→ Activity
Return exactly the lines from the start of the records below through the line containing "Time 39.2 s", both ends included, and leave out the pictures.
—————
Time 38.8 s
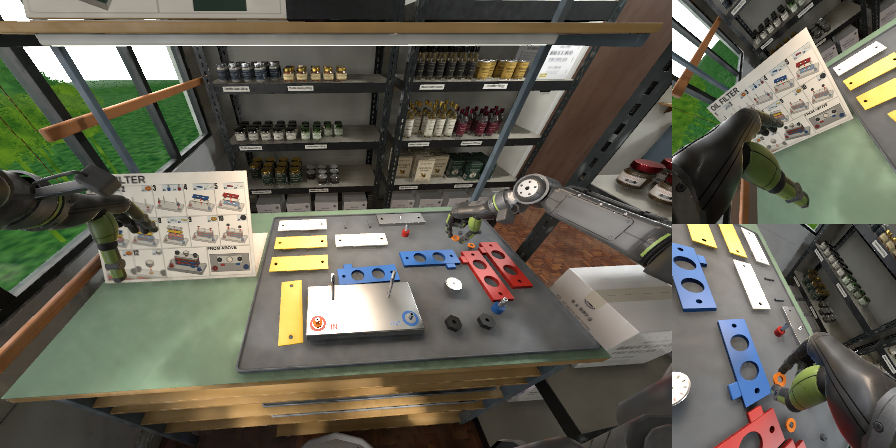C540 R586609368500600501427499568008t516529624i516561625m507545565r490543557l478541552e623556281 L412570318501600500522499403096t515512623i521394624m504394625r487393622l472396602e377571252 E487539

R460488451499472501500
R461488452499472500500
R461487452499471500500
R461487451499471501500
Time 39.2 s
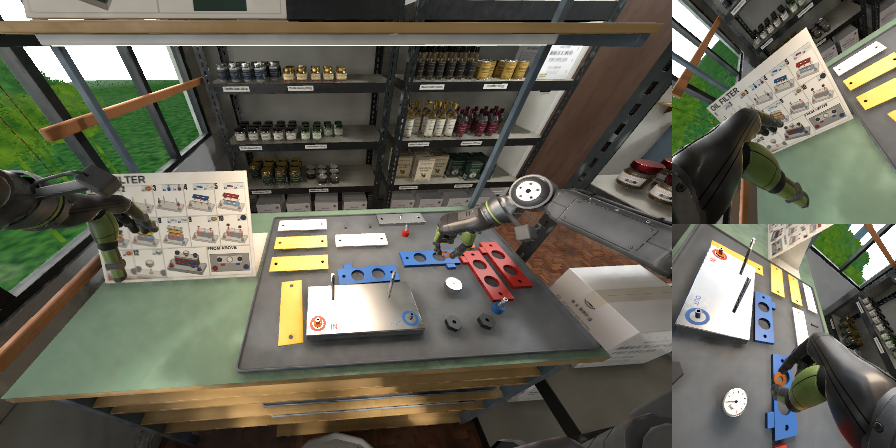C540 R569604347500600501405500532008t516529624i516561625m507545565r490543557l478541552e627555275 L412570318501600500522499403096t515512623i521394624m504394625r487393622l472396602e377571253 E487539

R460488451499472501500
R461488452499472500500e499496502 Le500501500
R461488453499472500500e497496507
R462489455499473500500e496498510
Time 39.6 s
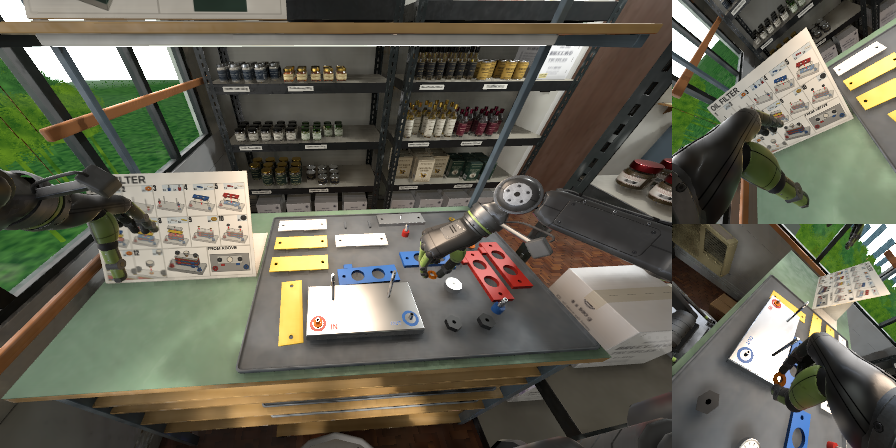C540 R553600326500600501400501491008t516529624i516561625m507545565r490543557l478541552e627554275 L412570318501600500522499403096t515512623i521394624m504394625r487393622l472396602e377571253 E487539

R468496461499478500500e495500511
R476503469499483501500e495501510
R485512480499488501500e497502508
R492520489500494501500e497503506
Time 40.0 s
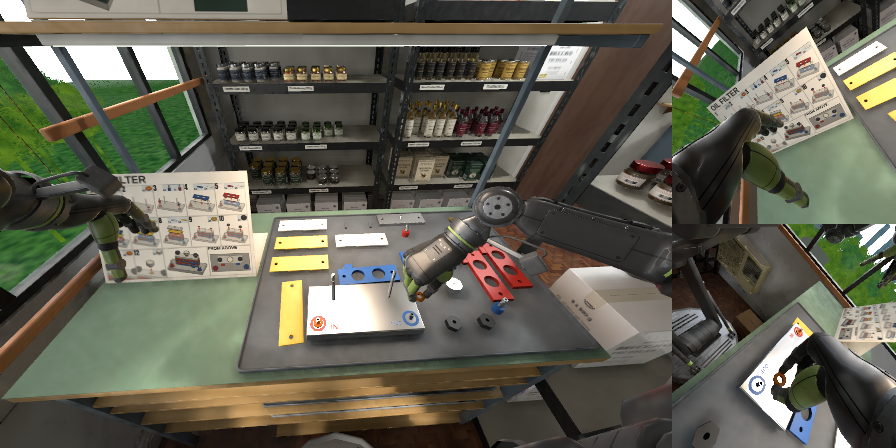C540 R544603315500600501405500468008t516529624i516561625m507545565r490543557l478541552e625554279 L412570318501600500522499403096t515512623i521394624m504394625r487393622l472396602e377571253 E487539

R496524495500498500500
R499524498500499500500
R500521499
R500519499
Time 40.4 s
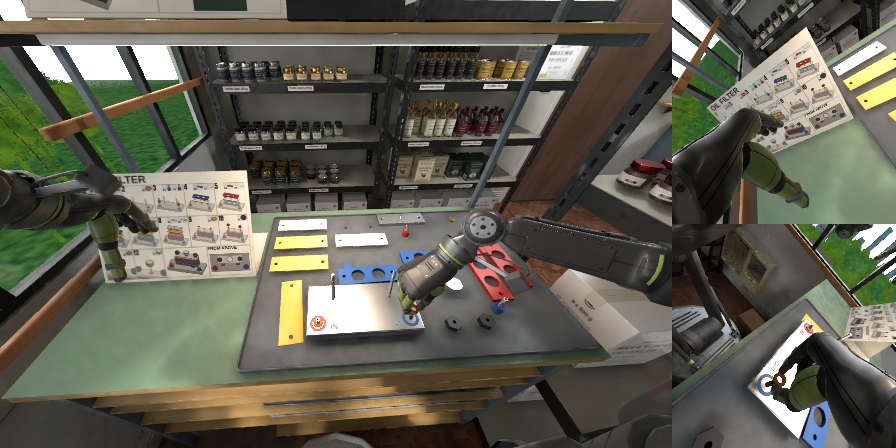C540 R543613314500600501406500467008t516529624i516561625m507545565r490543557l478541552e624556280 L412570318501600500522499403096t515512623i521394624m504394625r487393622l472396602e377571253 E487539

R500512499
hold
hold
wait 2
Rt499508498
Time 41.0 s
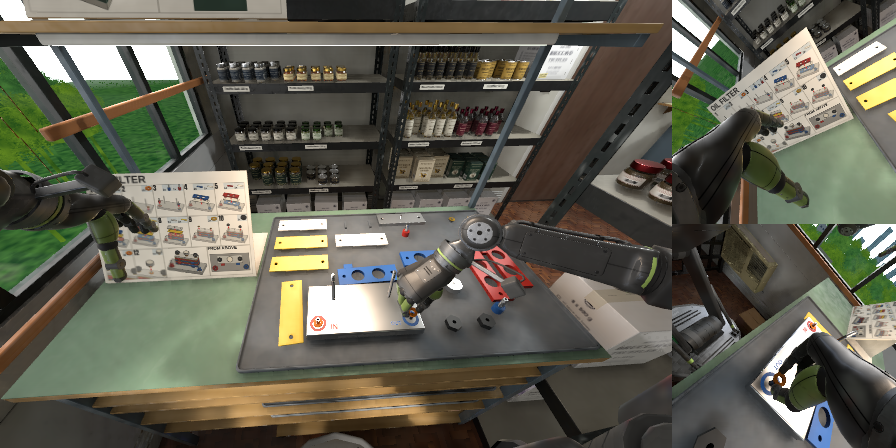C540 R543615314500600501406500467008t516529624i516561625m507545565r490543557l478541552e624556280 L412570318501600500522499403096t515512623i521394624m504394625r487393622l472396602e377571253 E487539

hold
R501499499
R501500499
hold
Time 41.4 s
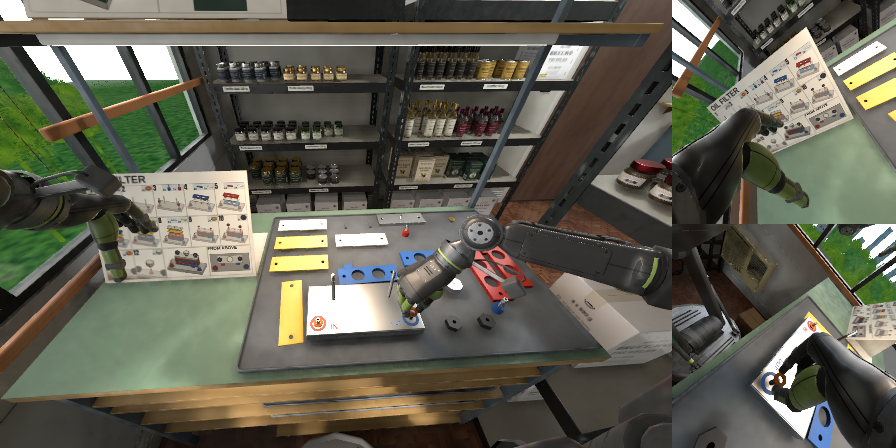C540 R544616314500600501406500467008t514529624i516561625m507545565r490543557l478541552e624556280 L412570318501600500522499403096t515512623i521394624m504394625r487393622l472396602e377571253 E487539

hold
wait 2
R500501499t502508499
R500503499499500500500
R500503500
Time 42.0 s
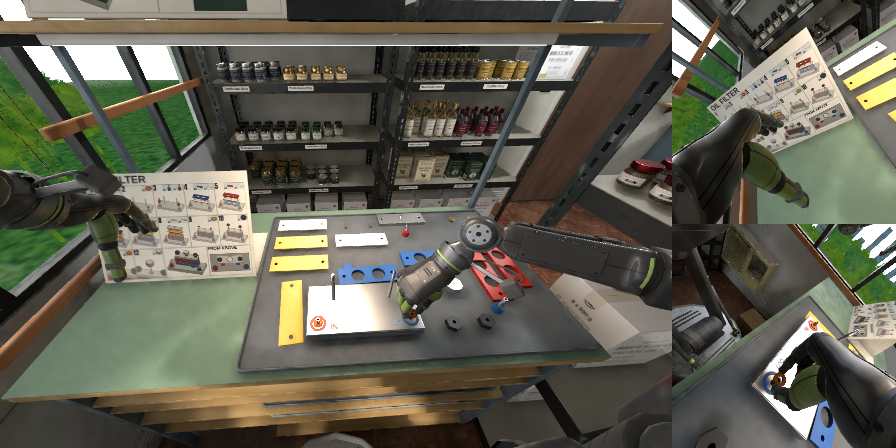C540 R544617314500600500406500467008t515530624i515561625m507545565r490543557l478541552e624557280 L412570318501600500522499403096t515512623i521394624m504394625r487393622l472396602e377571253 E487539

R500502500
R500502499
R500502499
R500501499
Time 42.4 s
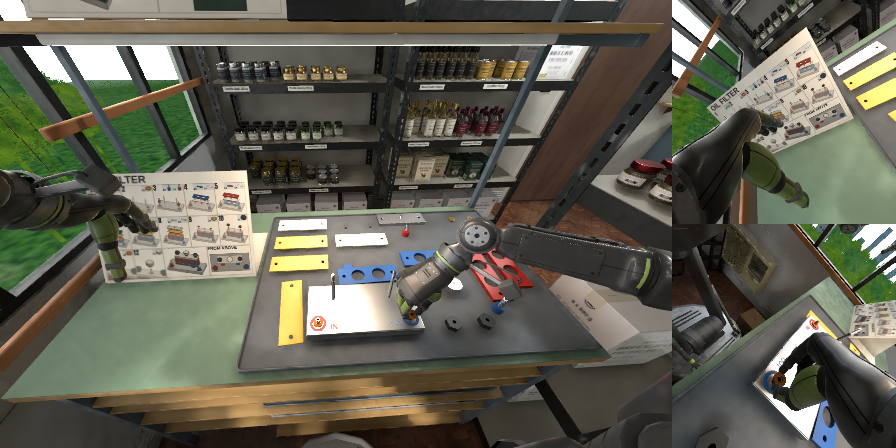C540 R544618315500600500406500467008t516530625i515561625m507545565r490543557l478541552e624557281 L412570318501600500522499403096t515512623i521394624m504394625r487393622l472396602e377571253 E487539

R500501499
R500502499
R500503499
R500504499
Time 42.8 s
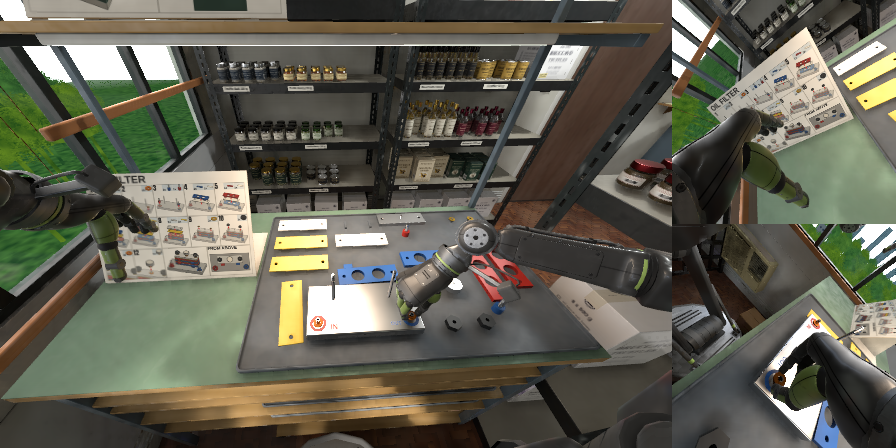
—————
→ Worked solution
Time 38.8 s
C540 R586609368500600501427499568008t516529624i516561625m507545565r490543557l478541552e623556281 L412570318501600500522499403096t515512623i521394624m504394625r487393622l472396602e377571252 E487539

R460488451499472501500
R461488452499472500500
R461487452499471500500
R461487451499471501500
Time 39.2 s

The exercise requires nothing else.